El Barcelona se derrumba en el clásico de la decrepitud

La vida pudo resumirse en una única escena. Es decir, como pasa habitualmente en nuestra existencia. Mejor olvidar y ponerse a otra cosa antes que preguntarse por el motivo del despropósito. Vinicius, siempre atormentado, siempre deambulando entre esa indivisible frontera entre la genialidad y el ridículo, agarró la pelota otra vez en la orilla. Vive el chico con una curiosa condena. Es un extremo incapaz de acompasar el traqueteo de sus piernas con la orientación de sus pies. Pero nunca se rinde, de ahí su gran valor. Semedo, a saber por qué, se fue a por Benzema. Y Martin Braithwaite, que nunca hubiera imaginado encontrarse en ésas, optó por atender a los acontecimientos a distancia. Vinicius remató quién sabe adónde, y Piqué, quizá harto de achicar agua en su área, acabó por batir a Ter Stegen, dado que al alemán no le habían derrocado los rivales. Por si fuera poco, Mariano escribió el epitafio.

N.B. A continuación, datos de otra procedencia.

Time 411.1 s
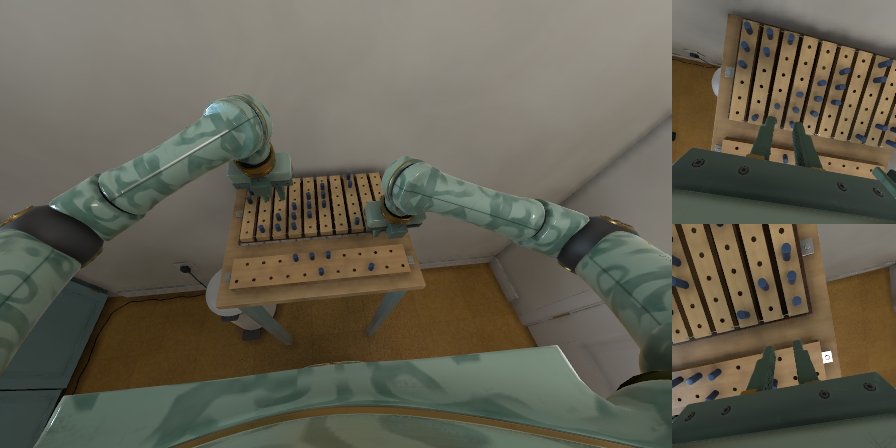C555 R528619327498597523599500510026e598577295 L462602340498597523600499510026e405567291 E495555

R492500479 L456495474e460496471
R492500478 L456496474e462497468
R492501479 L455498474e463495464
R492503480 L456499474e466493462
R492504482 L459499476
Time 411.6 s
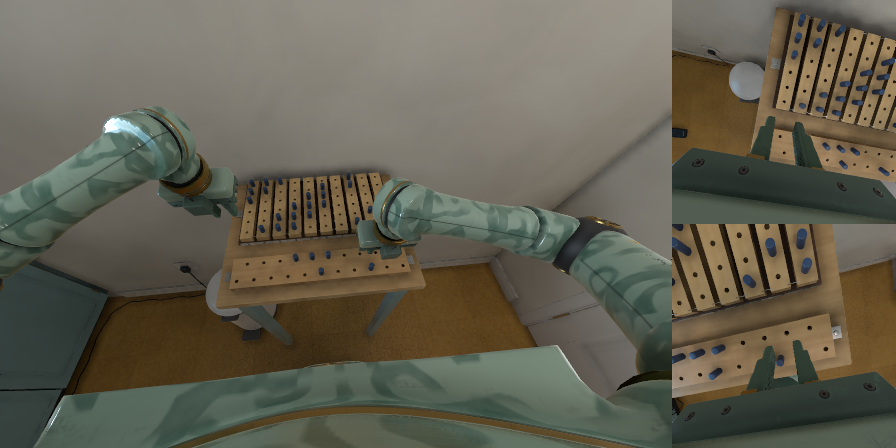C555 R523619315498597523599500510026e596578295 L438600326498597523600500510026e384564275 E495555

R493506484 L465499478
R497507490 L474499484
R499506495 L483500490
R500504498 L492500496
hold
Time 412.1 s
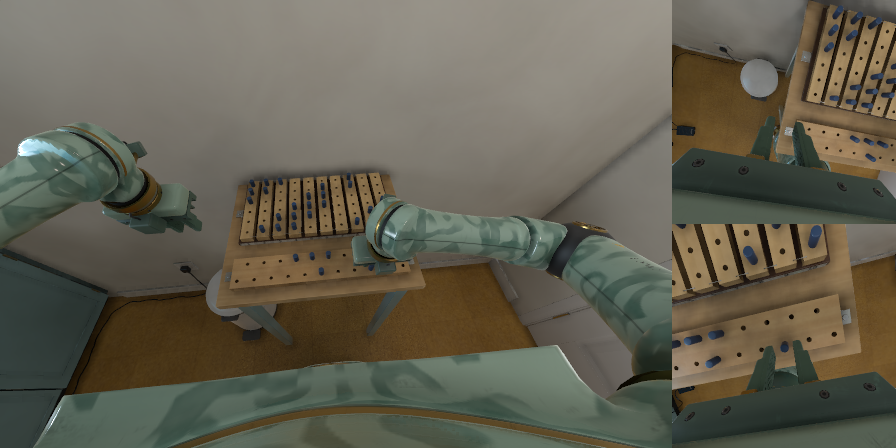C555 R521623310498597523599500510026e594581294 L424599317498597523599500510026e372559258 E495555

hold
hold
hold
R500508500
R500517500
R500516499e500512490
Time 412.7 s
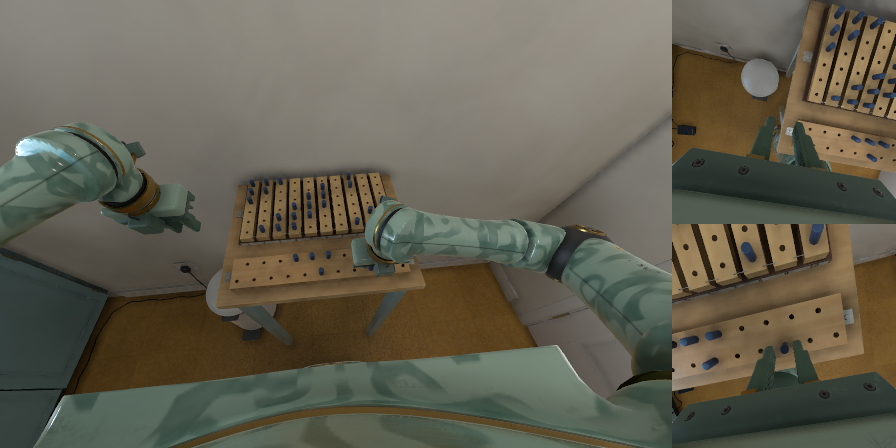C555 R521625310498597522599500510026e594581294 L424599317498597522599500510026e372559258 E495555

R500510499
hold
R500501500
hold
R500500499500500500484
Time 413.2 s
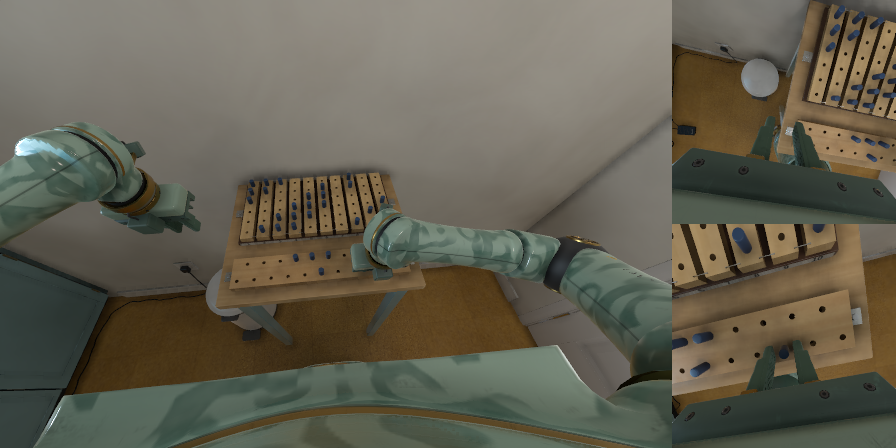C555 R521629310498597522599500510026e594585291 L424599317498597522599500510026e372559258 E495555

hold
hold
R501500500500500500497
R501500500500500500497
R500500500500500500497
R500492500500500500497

Lo ocurrido en el Santiago Bernabéu no fue más que el clásico de la decrepitud. Porque no hubo ni rigor ni orden. Ni serenidad ni locura. Simplemente, un puñado de hombres en busca de un tablón en la inmensidad del océano que les permitiera sobrevivir un rato más. De ahí que el Barcelona, en una noche en la que Messi nunca se reconoció –Marcelo celebró que Foreman pudiera tumbar a Muhammad Ali– y en la que Griezmann volvió a su estado catatónico, no supiera aprovechar ese puñado de minutos del primer acto en el que Quique Setién intuyó alguno de sus sueños estéticos. O que el Real Madrid, pese a su juego desestructurado, pese a sus limitaciones en la ejecución, encontrara su vía de escape en el porte atribulado de Vinicius.

El Real Madrid, que había iniciado la noche con el gesto de quien pretende emular una fortaleza que no es tal -cabeza erguida, corazón entumecido-, se encontró de repente persiguiendo el balón. El reloj acababa de marcar el minuto 20, y los futbolistas del Barcelona iniciaron un ritual de pases ante los que la hinchada del Bernabéu opuso el silbido. Quizá advirtiendo que aquel progresivo dominio azulgrana en campo rival podía perpetuar la desesperanza blanca. Porque Sergio Busquets dirigía y abría en canal como en los viejos tiempos. Porque Arthur se atrevía a desafiar a su pubis ganándole una carrera a campo abierto a Kroos. Y porque, al menos durante un rato, los ataques finalizaban donde debían, frente a Courtois. El meta, antes de que se alcanzara el descanso, salvó hasta tres duelos al sol.